Safety data from the eight clinical studies demonstrated an acceptable safety profile for Vaxneuvance.

In healthy infants receiving 3 or 4 doses of Vaxneuvance as part of a routine vaccination schedule, and in children from 2 through 17 years of age receiving a catch-up vaccination schedule, the most frequently reported adverse events (AE) following each dose were reactogenicity events that are consistent with the known safety profile of pneumococcal vaccines. Safety and tolerability of Vaxneuvance appeared comparable to Prevnar 13. Slightly higher rates of solicited injection site and systemic adverse events were noted in the Vaxneuvance group than in the Prevnar 13 group, which is expected with the higher number of serotypes in the vaccine.

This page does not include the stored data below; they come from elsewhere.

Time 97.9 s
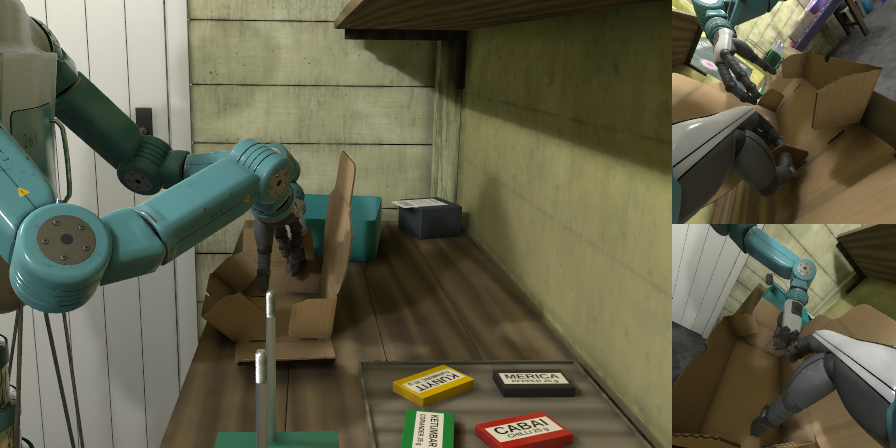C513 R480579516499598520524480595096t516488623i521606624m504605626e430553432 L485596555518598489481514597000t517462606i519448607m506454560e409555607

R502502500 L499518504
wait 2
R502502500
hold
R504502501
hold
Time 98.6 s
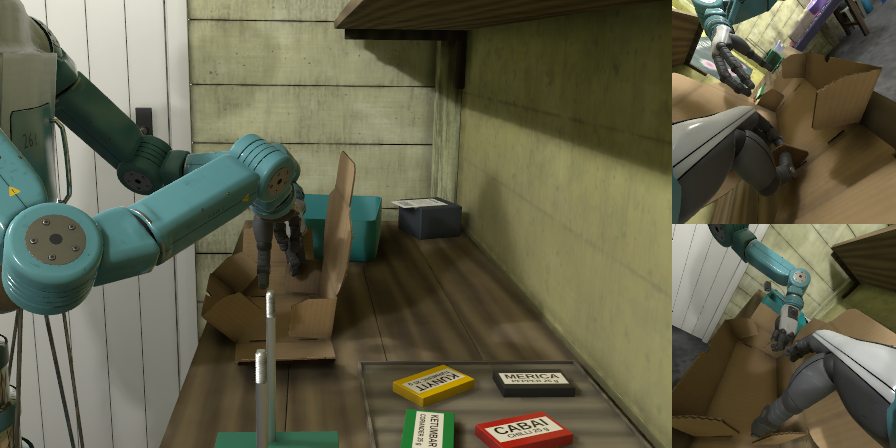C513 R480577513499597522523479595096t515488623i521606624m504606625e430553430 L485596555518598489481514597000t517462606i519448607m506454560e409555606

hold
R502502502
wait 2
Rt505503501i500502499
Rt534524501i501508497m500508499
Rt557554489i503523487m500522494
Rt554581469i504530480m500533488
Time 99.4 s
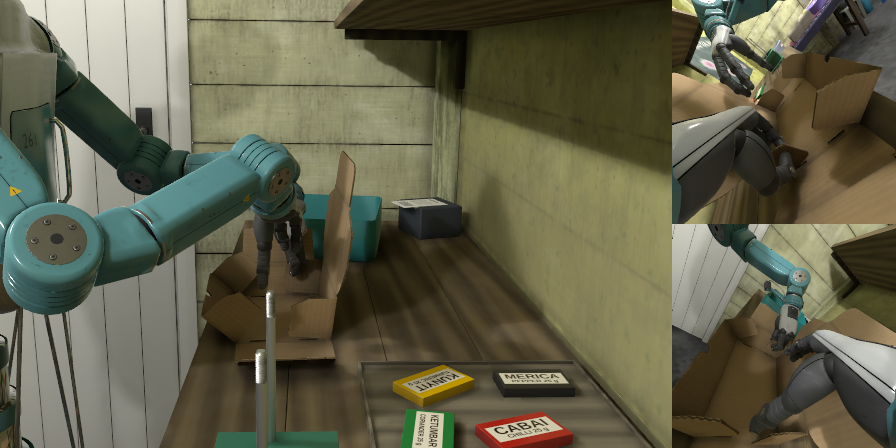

No unique safety concerns were observed with Vaxneuvance when administered to children with SCD or HIV relative to healthy children of a similar age.

There were no serious adverse events (SAE) and no deaths considered causally related to Vaxneuvance.

In conclusion, the benefit risk assessment for Vaxneuvance is favorable and supports the use of Vaxneuvance in subjects aged from 6 weeks through 17 years.

 

Decision issued

Approved; issued a Notice of Compliance in accordance with the Food and Drug Regulations.